Zara whispers, “That just happened.” Scout growls, ears flat.
The jet flares, engines rotating to vertical, wheels down, and kisses the snow with barely a shiver. The base sprawls; buildings, old quonset huts and new modular structures. Several older, heavy, bunkers. Radomes and antennae, some crusted over with rime from years of idleness. The base was built for survellaince back in the 20's. Now, it hosted nuermous science experiments and technology demonstrations. Like the Deep Radar system. The ramp lowers; cold knifes into their lungs, a radical change from the tropics. Commander Peterson strides out in a polar suit, fabric buffeted in the wind. His face is friendly but the skin beneath his eyes is already turnign white.
Zara cannot hold the question. "Sir, the ice -- was that normal?"
Peterson glances at the distant sea where the berg fell. "We're seeing fewer of them each year, but the glaciers still calve often enough," he says, voice muffled by the hood. "But that one was ... enthusiastic." He forces a smile that does not reach his eyes. "Come inside before the wind steals your voices."
Behind him, the station crouches: geodesic domes mottled with frost, antenna arrays like skeletal trees, and, angling down into the ice, a tunnel mouth lit red by hazard strobes. The air tastes of metal and old snow.

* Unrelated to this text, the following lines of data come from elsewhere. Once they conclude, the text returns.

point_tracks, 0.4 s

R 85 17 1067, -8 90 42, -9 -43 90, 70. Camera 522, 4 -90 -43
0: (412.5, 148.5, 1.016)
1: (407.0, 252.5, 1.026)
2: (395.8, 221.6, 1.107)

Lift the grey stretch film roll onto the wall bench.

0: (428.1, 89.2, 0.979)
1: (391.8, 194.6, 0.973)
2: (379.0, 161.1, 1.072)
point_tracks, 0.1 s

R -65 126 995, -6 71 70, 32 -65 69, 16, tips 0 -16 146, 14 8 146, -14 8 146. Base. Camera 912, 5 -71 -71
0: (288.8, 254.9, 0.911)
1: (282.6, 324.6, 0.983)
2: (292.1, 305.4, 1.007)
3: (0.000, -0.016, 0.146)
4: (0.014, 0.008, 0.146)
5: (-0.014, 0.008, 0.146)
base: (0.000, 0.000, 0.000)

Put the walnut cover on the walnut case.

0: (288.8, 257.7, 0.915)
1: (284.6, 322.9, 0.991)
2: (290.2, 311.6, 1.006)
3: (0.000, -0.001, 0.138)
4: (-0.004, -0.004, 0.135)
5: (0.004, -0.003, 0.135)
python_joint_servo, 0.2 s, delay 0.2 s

The Deep Radar lab is thirty meters under the glacier, carved out by machines and lined with steel. Server racks almost glow, the computation alone to support the Deep Radar keeps the chill at bay. Vivian enters, trailed by Peterson and two technicians.
Suspended at the center of the room is the Deep Radar itself: a torus of braided niobium strands wrapped around a vacuum chamber the size of a coffee urn, all suspended in a mass of wires, tubes, and gold foil. Quantum flux pumps whirr, cooling the core to twenty microkelvins. Vivian sits at the main console, brings up the master diagnostic plot, nods approvingly.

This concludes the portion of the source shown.